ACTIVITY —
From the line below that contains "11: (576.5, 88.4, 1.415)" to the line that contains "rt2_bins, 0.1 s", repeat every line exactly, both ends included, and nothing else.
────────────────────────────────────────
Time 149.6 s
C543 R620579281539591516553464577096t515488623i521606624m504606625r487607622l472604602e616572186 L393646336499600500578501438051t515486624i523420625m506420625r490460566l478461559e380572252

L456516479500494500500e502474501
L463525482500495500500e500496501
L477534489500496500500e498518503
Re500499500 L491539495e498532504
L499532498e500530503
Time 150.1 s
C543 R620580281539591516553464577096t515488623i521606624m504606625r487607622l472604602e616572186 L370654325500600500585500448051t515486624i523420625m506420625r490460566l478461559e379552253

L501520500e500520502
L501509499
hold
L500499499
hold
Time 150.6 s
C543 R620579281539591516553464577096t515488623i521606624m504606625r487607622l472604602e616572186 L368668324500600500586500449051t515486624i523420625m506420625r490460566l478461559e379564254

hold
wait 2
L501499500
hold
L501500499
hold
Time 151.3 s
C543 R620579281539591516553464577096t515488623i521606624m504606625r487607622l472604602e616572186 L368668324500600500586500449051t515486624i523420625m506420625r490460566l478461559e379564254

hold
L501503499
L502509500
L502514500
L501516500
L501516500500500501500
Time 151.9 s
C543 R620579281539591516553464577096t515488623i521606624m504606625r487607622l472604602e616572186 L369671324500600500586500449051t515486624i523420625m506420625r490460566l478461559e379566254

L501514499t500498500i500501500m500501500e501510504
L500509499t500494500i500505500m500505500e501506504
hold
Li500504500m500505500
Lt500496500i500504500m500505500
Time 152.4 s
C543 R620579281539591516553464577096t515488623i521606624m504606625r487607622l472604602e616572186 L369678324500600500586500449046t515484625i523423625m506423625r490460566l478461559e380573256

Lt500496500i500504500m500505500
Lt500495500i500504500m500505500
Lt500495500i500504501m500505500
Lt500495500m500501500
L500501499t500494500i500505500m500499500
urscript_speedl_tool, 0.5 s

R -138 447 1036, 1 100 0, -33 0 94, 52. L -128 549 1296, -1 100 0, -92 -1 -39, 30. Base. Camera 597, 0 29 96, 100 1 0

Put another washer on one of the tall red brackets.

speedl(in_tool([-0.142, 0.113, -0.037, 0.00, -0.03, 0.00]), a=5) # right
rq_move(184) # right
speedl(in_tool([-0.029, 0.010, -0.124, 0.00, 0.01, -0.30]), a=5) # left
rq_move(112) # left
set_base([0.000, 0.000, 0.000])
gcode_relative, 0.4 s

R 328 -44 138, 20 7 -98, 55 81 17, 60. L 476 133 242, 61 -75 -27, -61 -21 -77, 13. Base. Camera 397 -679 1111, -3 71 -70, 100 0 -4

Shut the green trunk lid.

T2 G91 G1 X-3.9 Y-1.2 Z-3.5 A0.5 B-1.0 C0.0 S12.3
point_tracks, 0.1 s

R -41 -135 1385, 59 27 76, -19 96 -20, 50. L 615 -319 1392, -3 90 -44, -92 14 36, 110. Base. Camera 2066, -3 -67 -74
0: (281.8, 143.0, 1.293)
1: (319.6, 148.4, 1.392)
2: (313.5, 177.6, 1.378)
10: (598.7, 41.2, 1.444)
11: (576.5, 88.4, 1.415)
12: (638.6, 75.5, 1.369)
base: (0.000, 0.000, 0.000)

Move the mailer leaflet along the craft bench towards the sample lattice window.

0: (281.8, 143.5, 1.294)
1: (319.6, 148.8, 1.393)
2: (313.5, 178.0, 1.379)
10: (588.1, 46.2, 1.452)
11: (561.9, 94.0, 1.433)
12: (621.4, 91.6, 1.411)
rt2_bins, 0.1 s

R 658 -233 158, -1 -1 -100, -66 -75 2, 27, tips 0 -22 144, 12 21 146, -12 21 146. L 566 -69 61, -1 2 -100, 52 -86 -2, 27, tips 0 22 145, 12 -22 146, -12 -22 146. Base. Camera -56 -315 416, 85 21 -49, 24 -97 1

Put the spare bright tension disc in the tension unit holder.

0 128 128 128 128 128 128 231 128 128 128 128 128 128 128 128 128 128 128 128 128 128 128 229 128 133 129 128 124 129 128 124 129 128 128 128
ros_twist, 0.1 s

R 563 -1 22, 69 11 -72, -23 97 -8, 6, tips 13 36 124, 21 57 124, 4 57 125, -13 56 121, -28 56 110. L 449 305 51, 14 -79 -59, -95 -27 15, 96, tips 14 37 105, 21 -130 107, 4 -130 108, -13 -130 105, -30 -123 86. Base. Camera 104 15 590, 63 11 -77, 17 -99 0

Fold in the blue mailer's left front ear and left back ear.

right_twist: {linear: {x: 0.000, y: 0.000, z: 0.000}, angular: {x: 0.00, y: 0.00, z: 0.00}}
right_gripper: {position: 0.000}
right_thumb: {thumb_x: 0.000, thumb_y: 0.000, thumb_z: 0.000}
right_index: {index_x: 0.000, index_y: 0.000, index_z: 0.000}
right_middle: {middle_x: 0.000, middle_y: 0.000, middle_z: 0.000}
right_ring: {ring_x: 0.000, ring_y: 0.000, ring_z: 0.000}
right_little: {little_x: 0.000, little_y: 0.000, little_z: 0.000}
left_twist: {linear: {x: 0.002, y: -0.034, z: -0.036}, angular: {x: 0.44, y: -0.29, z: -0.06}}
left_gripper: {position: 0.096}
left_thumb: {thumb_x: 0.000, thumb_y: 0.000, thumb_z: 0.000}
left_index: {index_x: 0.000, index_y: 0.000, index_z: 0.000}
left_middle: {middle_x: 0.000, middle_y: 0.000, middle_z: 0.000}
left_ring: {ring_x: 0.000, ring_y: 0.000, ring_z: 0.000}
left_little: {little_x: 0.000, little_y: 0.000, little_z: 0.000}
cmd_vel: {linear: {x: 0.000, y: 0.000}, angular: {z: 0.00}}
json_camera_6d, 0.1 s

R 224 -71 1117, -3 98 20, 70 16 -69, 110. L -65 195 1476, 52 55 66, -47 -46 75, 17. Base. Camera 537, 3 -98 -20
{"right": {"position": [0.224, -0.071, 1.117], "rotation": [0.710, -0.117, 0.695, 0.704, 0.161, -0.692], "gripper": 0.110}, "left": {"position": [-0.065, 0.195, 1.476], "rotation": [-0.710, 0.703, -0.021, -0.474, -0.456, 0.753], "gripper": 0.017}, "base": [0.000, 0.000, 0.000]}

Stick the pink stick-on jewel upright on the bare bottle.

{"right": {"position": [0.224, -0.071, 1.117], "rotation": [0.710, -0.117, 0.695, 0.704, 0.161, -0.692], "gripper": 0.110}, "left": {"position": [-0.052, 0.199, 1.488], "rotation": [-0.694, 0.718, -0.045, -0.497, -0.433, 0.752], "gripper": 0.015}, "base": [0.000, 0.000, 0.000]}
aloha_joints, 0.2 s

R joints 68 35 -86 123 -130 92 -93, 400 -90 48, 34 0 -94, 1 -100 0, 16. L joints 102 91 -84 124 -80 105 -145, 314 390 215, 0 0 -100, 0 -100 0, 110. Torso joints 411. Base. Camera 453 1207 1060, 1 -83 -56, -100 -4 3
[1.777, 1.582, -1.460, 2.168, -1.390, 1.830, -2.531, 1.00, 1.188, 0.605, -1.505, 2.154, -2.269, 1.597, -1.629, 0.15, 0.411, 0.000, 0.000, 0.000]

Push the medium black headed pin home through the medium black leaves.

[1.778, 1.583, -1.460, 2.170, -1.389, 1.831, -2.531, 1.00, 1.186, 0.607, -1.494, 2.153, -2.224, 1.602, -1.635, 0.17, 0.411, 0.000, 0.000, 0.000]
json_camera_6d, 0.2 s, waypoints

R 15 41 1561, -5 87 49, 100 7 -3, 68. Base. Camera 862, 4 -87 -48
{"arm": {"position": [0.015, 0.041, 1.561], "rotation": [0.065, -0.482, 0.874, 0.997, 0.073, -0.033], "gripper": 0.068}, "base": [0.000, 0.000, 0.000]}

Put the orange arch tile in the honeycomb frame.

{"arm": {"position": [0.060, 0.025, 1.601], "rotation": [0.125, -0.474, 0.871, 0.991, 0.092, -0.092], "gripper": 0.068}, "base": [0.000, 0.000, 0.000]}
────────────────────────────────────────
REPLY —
11: (576.5, 88.4, 1.415)
12: (638.6, 75.5, 1.369)
base: (0.000, 0.000, 0.000)

Move the mailer leaflet along the craft bench towards the sample lattice window.

0: (281.8, 143.5, 1.294)
1: (319.6, 148.8, 1.393)
2: (313.5, 178.0, 1.379)
10: (588.1, 46.2, 1.452)
11: (561.9, 94.0, 1.433)
12: (621.4, 91.6, 1.411)
rt2_bins, 0.1 s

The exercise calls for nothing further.